But aren’t a lot of your tasks the sort of thing where
there is in fact a ton of training-available data demonstrating good performance
it’s cheap to experiment
etc., other relevant peculiarities of your use cases
?
I think the claim might be true but I don’t see a super compelling reason to think so at the moment.
“Reasoning” helping with self-driving cars might be a compelling demo, but what it would be compelling about is “you can slap together robotics, big data for a specific domain, and some LLM reasoning stuff to duct tape some more of the decision-making, and get something that’s practically useful”. Generalizing to other robotics could kick off a revolution, but it would be slow-going I think?
There could be a fair amount of science overhang, where you just have to search hard enough to put X and needs-X together. E.g. people curing themselves by searching hard using LLMs. Exciting, but not an industrial revolution? In the grand scheme of science it’s not mostly that. A lot of the coolest stuff is really hard, which means there’s not that many people at the forefront, which means that people at the forefront are already familiar with a lot of what’s relevant.
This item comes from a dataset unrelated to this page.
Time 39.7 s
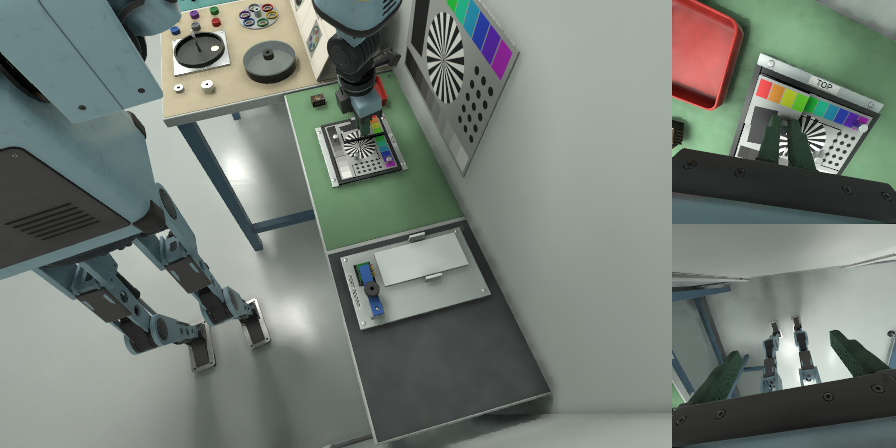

If you can find domains where iteration can be done pretty automatedly, but it’s expensive enough that decision-making still matters, but decision-making is very cognitively costly, but getting kinda-okay-not-creative decision-making would still be quantitatively better, then you could unlock some sort of new paradigm of invention / discovery. E.g. automated labs running automated experiments designing proteins by gippity-tweaking, or similar. Like PACE. But that would also be hard to get started on.
What are other reasons to think this? Plausible I just haven’t seen the idea, haven’t tried too hard.
Hm. Skeptical of this. From my relative lay perspective, it sure seems like Anthropic and others use justifications like “This could be coming soon. On that assumption, we can get to the forefront and do our best to work out safety and do the right thing.” and then they push the forefront foreward. Which is bad to do.